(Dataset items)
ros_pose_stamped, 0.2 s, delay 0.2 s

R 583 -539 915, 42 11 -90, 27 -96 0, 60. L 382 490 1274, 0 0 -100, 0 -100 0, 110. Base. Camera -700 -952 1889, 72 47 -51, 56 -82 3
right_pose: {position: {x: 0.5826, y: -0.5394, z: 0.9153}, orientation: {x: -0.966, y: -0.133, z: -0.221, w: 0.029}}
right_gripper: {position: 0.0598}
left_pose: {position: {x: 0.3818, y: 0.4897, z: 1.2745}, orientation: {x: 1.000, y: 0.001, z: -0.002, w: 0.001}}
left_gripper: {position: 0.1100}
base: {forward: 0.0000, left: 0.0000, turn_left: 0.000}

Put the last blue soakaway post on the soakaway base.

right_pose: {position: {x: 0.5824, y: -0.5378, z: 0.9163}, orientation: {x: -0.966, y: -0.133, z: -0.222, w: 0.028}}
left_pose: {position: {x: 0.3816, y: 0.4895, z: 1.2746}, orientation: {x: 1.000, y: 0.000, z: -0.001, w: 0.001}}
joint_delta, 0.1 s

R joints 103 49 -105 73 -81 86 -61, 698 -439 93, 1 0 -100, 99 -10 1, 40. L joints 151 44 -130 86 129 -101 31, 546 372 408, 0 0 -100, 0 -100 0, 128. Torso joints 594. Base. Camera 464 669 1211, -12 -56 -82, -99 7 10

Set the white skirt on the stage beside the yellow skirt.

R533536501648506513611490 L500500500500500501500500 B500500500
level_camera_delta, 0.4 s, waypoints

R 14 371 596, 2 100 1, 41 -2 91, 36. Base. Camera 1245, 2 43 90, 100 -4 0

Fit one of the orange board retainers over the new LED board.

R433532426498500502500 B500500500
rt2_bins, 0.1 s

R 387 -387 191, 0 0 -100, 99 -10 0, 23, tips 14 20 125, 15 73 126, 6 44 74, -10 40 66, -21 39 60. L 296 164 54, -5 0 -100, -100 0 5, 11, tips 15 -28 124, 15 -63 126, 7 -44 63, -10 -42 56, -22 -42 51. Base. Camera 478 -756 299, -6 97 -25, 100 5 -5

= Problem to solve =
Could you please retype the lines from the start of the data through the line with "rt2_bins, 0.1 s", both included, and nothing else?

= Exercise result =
ros_pose_stamped, 0.2 s, delay 0.2 s

R 583 -539 915, 42 11 -90, 27 -96 0, 60. L 382 490 1274, 0 0 -100, 0 -100 0, 110. Base. Camera -700 -952 1889, 72 47 -51, 56 -82 3
right_pose: {position: {x: 0.5826, y: -0.5394, z: 0.9153}, orientation: {x: -0.966, y: -0.133, z: -0.221, w: 0.029}}
right_gripper: {position: 0.0598}
left_pose: {position: {x: 0.3818, y: 0.4897, z: 1.2745}, orientation: {x: 1.000, y: 0.001, z: -0.002, w: 0.001}}
left_gripper: {position: 0.1100}
base: {forward: 0.0000, left: 0.0000, turn_left: 0.000}

Put the last blue soakaway post on the soakaway base.

right_pose: {position: {x: 0.5824, y: -0.5378, z: 0.9163}, orientation: {x: -0.966, y: -0.133, z: -0.222, w: 0.028}}
left_pose: {position: {x: 0.3816, y: 0.4895, z: 1.2746}, orientation: {x: 1.000, y: 0.000, z: -0.001, w: 0.001}}
joint_delta, 0.1 s

R joints 103 49 -105 73 -81 86 -61, 698 -439 93, 1 0 -100, 99 -10 1, 40. L joints 151 44 -130 86 129 -101 31, 546 372 408, 0 0 -100, 0 -100 0, 128. Torso joints 594. Base. Camera 464 669 1211, -12 -56 -82, -99 7 10

Set the white skirt on the stage beside the yellow skirt.

R533536501648506513611490 L500500500500500501500500 B500500500
level_camera_delta, 0.4 s, waypoints

R 14 371 596, 2 100 1, 41 -2 91, 36. Base. Camera 1245, 2 43 90, 100 -4 0

Fit one of the orange board retainers over the new LED board.

R433532426498500502500 B500500500
rt2_bins, 0.1 s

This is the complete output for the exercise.